В дивизионе Саша встречался со знакомыми милиционерами, отвечал улыбкой на их удивленные восклицания. Все радовались, что слух о его гибели не подтвердился. И хорошо и тепло становилось Саше от дружеского участия.
В этом состоянии
Ташлыков бурей ворвался в помещение, обнял Сашу. Затем он зорко оглядел его худую, вытянувшуюся фигуру.
— А здорово тебе попало, парень! Могли ведь и убить.
— Могли, — подтвердил Саша с улыбкой, которая была самым решительным опровержением этому.
— Да-а. Выходит, поспешил я маленько. Не чаял живого-то тебя увидеть. — Василий сел на табурет и смущенно подергал себя за ухо. — Главное, следов никаких. Возле проруби как обрезало. Значит, думаю, — они тебя под лед. Обыкновенное дело в таких случаях.
— Я хотел в деревню уйти. Да сбился, попал на китайскую сторону, — пояснил Саша, не в силах сдержать улыбки. Он живо представил себе, как Василий шел по следу к проруби и что он думал при этом. — Снег падал. Хотя я ничего не помню. Ничего не помню, — повторил он, с удовольствием вслушиваясь в звуки собственного голоса. То, о чем они говорили сейчас, было чем-то далеким, сторонним, как сюжет интересного рассказа, который волнует воображение, а все-таки не вполне достоверен.
— Да, снегу за ночь выпало четверти на две, — подтвердил Василий. — Однако не в нем дело. Не чаял я тебя живого увидеть. Вот глаза мне и застило. — Василий коротко вздохнул, положил на колени загрубевшие от мороза и ветра руки с потолстевшими в суставах пальцами и крепко сцепил их. — Перед родителем твоим я виноват, выходит. Виноват...

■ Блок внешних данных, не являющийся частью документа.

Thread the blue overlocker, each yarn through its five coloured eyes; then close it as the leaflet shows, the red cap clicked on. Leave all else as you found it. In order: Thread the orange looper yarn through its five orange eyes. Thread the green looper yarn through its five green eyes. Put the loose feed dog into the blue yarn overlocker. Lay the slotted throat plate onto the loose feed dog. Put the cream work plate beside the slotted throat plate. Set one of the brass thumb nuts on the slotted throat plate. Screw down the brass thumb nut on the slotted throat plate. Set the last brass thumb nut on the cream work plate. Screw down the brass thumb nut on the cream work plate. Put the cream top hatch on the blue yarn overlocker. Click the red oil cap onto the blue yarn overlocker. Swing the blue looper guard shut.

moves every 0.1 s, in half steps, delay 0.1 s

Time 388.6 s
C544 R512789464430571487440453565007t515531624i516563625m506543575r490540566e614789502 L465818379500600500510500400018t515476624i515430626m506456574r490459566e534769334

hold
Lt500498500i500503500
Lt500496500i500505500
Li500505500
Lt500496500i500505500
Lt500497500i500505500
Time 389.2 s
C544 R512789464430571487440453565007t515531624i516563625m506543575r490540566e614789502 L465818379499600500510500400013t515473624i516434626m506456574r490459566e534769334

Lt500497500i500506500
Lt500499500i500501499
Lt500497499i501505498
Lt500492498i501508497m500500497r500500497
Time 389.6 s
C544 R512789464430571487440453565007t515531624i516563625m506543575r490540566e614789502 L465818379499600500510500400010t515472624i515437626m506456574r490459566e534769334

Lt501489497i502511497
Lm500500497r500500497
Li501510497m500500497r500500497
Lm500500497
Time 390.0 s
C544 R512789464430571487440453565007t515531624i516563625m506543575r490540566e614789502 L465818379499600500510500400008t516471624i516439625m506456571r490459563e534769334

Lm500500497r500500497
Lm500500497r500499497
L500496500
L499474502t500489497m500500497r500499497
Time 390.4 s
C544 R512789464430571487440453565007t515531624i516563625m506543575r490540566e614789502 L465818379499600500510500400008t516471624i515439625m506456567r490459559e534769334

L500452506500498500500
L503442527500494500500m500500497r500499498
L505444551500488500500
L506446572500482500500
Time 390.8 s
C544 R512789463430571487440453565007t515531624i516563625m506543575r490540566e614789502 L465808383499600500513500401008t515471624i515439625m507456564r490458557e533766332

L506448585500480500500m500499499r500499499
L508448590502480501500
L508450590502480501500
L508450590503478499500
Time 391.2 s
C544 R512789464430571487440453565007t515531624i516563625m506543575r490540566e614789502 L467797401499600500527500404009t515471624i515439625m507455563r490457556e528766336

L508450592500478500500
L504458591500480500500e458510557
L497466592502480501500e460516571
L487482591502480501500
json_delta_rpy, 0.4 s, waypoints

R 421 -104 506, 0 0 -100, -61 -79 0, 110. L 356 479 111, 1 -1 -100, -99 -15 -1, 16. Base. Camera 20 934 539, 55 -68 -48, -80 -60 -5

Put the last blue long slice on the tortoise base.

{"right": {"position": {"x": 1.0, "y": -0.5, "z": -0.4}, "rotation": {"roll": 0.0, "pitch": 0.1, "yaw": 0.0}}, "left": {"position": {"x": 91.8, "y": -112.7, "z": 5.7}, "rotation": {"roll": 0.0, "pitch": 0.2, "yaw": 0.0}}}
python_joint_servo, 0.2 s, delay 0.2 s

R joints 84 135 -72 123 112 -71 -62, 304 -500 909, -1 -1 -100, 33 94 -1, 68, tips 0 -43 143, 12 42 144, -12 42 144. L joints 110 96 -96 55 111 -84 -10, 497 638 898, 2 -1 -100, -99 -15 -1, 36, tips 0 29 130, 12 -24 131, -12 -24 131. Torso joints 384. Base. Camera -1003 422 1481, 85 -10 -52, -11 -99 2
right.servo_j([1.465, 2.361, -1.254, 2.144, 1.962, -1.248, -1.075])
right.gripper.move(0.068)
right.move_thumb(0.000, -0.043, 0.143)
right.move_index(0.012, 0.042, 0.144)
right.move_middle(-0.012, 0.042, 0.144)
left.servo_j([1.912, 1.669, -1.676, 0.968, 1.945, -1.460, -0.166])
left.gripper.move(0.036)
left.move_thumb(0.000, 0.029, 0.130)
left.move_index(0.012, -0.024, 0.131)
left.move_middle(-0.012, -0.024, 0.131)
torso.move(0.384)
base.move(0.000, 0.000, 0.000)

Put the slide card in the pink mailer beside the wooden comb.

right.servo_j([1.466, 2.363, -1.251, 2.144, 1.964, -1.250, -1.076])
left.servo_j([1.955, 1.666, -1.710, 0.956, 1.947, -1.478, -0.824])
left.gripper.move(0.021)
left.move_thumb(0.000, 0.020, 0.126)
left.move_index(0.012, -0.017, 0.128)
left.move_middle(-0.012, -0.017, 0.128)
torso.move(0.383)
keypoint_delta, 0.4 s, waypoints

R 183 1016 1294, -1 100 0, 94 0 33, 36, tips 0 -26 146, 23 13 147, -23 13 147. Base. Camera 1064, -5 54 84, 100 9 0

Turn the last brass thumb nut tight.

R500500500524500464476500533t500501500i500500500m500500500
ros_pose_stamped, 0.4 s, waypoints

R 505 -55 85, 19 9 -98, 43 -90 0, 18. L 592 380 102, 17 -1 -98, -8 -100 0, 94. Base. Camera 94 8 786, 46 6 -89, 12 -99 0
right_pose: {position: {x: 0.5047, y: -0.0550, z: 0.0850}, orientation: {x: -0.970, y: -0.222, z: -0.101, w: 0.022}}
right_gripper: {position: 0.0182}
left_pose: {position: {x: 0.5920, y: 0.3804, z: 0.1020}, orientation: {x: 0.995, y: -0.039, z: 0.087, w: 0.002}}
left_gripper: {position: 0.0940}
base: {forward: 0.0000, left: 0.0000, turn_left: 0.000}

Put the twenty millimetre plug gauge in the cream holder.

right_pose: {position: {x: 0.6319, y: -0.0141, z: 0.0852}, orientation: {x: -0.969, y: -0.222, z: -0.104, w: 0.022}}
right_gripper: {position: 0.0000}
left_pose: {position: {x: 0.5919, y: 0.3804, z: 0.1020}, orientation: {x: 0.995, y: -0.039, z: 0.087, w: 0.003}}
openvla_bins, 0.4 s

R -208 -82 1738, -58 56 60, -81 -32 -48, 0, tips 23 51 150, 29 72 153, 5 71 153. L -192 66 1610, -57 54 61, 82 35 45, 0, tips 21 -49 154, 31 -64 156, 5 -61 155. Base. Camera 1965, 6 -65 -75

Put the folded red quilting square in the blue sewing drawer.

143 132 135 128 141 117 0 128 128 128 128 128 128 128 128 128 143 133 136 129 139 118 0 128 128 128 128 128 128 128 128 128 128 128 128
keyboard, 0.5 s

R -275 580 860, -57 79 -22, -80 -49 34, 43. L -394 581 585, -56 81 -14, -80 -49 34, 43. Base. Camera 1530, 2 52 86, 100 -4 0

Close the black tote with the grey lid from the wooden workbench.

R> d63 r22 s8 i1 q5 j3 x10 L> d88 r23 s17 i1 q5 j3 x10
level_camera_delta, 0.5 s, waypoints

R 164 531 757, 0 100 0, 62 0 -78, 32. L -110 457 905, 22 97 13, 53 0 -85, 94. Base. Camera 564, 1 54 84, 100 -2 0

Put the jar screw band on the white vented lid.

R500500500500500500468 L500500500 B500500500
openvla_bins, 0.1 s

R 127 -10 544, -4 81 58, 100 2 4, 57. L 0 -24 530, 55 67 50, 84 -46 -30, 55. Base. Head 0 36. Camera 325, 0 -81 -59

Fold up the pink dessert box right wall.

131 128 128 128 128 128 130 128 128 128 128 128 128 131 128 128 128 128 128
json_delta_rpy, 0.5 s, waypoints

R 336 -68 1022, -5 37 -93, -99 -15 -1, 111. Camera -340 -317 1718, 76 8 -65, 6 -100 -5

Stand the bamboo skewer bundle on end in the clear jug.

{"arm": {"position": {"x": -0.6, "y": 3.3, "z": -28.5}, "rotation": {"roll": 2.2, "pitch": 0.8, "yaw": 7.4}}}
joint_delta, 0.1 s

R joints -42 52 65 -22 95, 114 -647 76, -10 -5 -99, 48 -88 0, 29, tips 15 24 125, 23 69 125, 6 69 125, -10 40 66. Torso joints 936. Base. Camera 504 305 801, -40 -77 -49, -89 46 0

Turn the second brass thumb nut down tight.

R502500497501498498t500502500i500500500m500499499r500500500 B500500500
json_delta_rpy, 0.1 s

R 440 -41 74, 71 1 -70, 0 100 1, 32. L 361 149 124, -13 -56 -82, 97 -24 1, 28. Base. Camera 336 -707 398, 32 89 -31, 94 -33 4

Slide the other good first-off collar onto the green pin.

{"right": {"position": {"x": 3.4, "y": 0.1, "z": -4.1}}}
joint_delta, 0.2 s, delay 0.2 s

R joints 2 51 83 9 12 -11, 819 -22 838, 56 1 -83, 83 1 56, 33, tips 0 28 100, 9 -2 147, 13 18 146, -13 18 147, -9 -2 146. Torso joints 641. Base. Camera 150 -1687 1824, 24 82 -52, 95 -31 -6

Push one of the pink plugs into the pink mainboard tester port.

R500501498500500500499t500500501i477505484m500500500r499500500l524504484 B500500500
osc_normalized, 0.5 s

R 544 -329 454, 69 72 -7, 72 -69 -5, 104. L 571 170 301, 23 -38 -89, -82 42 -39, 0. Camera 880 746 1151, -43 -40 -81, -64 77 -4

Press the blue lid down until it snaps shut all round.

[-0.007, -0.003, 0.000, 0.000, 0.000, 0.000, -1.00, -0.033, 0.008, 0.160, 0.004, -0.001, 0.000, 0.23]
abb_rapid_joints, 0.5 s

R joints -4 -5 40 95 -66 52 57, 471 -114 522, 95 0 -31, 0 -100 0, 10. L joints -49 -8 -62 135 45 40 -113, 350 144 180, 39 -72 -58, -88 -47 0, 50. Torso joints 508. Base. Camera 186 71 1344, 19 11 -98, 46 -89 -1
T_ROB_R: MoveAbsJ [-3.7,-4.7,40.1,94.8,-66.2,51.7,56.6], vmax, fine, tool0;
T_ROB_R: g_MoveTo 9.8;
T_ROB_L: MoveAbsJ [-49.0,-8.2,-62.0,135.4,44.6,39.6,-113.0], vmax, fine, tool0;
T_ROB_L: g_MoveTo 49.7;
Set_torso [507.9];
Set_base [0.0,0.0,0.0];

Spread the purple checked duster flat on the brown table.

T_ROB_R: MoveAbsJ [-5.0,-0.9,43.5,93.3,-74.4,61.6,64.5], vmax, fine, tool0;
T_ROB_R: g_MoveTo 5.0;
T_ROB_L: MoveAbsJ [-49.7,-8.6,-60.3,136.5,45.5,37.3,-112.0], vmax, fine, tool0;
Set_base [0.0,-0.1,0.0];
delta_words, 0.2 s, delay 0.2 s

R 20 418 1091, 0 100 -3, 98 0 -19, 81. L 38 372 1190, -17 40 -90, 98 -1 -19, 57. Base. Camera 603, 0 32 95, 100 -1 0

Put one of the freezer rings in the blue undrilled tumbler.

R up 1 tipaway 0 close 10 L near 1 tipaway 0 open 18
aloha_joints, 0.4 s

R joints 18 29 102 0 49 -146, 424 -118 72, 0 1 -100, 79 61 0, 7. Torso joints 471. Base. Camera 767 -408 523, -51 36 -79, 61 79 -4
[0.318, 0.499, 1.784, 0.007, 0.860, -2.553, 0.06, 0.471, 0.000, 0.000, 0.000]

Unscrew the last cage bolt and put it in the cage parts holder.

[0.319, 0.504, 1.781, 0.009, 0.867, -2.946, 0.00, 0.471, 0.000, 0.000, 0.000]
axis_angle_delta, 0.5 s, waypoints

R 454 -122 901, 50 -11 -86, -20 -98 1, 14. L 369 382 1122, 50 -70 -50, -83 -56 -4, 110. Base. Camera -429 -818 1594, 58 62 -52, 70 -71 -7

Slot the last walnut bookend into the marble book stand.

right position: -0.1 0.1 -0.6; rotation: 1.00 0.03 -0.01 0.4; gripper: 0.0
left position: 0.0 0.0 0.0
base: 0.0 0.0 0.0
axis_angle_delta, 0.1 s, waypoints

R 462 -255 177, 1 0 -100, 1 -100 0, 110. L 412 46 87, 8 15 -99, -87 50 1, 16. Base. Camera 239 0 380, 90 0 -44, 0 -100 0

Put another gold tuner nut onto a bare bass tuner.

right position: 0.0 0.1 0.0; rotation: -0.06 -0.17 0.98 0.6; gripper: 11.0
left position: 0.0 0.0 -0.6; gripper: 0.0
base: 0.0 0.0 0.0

— Постой, Василий Максимович! Ты о чем? — спросил Саша, гася улыбку, и в упор посмотрел на Ташлыкова. Сердце толчком ударило в грудь, и вместе с тем пришло ощущение неясной тревоги.
Василий, не мигнув, выдержал Сашин взгляд.
— Похудел, однако, ты — кожа да кости! Ну, жирок нагуляешь, был бы аппетит... А Лексею Никитичу я все сказал, как есть. То есть, как прежде сам насчет твоей судьбы полагал, — тут же поправился он. — Скрывать-то зачем? Отец ведь. — Убрав руки с колен, Василий виновато потупил голову. — Дело сделано — хочешь ругай, хочешь нет.
У Саши вдруг похолодели пальцы, а щеки медленно стали наливаться краской. Только сейчас он понял, что произошло и как он виноват, откладывая со дня на день встречу с родными. Да, нехорошо получилось...
— Ты что же, Александр Лексеич? Стало быть, не показался еще? — спросил Василий и махнул рукой. — Одно, значит, к другому. Ну-у, дела-а...
— Боже мой, я и не знал! Не думал, — Саша в страшном волнении вскочил и забегал по пустому в этот час помещению. — Нет, мои обиды — сущая чепуха. Я кругом виноват. Что же мне делать?